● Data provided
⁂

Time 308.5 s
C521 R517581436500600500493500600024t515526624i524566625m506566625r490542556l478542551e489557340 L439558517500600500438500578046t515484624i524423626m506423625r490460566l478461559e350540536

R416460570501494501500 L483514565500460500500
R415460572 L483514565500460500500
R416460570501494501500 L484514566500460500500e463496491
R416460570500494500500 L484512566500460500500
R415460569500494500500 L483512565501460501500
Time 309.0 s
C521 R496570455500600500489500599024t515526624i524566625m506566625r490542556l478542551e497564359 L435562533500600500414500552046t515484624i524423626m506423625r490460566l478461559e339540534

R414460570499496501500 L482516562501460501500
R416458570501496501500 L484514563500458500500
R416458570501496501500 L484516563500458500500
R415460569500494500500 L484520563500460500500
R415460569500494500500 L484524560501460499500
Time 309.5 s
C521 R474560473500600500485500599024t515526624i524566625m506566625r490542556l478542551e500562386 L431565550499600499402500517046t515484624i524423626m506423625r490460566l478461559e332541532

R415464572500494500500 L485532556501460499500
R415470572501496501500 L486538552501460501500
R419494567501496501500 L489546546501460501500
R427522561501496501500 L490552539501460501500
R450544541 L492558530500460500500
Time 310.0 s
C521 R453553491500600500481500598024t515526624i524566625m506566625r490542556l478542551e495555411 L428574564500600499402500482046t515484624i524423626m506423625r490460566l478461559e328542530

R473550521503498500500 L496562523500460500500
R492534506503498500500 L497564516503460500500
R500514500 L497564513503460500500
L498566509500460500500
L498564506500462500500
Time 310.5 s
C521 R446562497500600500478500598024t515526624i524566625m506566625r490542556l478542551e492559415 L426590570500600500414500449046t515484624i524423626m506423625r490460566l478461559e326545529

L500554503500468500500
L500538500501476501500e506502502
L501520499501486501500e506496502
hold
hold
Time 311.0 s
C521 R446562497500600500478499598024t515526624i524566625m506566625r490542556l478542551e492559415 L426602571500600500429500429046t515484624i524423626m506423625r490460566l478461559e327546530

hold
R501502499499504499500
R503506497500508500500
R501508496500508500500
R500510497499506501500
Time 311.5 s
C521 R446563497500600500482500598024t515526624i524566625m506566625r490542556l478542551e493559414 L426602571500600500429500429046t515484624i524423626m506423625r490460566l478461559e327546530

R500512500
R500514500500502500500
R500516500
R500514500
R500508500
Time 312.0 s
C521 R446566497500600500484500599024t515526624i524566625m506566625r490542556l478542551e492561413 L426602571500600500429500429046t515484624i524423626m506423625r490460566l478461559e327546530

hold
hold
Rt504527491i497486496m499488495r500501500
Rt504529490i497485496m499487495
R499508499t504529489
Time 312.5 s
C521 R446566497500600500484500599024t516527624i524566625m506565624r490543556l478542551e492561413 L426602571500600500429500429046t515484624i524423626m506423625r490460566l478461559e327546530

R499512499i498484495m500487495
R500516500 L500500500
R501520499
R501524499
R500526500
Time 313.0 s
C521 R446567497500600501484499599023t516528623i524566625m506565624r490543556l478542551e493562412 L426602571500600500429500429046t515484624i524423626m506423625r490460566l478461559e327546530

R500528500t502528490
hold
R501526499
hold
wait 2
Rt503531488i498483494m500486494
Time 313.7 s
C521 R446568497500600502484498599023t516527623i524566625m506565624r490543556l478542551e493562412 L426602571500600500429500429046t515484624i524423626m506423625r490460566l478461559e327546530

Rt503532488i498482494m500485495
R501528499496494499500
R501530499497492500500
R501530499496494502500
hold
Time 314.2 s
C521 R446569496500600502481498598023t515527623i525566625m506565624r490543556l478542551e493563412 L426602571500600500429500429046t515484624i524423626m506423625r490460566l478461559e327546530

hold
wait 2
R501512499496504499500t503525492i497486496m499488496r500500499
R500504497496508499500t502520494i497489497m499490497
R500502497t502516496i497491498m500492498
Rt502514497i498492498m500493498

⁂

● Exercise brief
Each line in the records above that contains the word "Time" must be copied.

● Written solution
Time 308.5 s
Time 309.0 s
Time 309.5 s
Time 310.0 s
Time 310.5 s
Time 311.0 s
Time 311.5 s
Time 312.0 s
Time 312.5 s
Time 313.0 s
Time 313.7 s
Time 314.2 s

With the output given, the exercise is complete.